Dessa maneira, a visão do mercado quanto às medidas que vêm sendo adotadas é de um bom efeito no curto prazo, mas causando uma “ressaca” no médio, causando efeitos nos próximos dois anos. Conforme Duarte, não é possível dizer que os investidores foram pegos de surpresa, porque “o governo Bolsonaro já vem abandonando as principais bandeiras econômicas há algum tempo”. E também não dá para desassociar as ações da proximidade das eleições. O economista diz que esse é um movimento histórico e global.

“Ano de eleição é sinônimo de comprometimento da responsabilidade fiscal. Esta é uma dinâmica que acontece há anos e se confirma agora com as movimentações do atual governo. O que é inédito desta vez, em relação à PEC, é que teve um apoio irrestrito até mesmo da suposta oposição, em virtude do cenário turbulento que vivemos. Em termos econômicos, a proposta traz efeitos desconfortáveis. Não que não deveria ser feita, mas precisava seguir a Lei de Diretrizes Orçamentárias e especificar de onde os recursos irão sair”, afirma.

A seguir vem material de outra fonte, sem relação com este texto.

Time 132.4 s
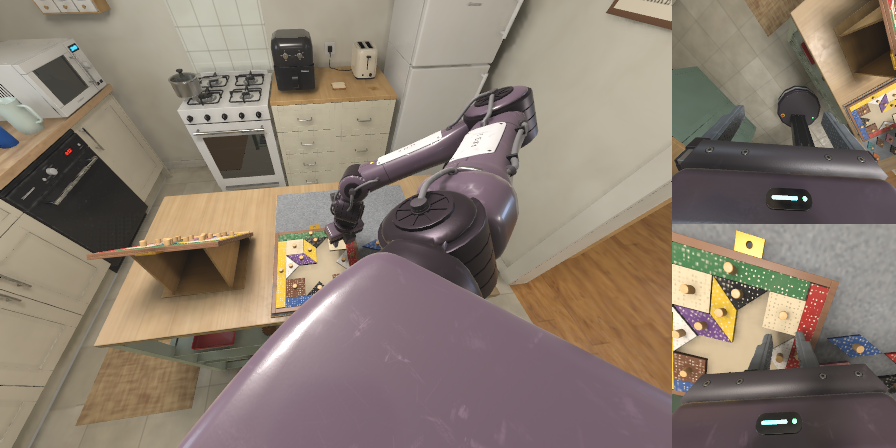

Por fim, em relação ao desempenho da economia brasileira como um todo, o especialista fala em crescimento do Produto Interno Bruto (PIB) na casa de 1,5%. O Ministério da Economia, por sua vez, decidiu elevar de 1,5% para 2% a projeção para este exercício. Ele lembra que o Brasil, ao contrário do restante do mundo, já entrou na pandemia em uma situação desfavorável, saindo de uma crise anterior.

“Alguns já falam em uma segunda década perdida”, diz em alusão à década de 1980 no Brasil, que ficou conhecida assim em função de uma série de impactos econômicos, inclusive o descontrole inflacionário como o que ocorre nos dias atuais.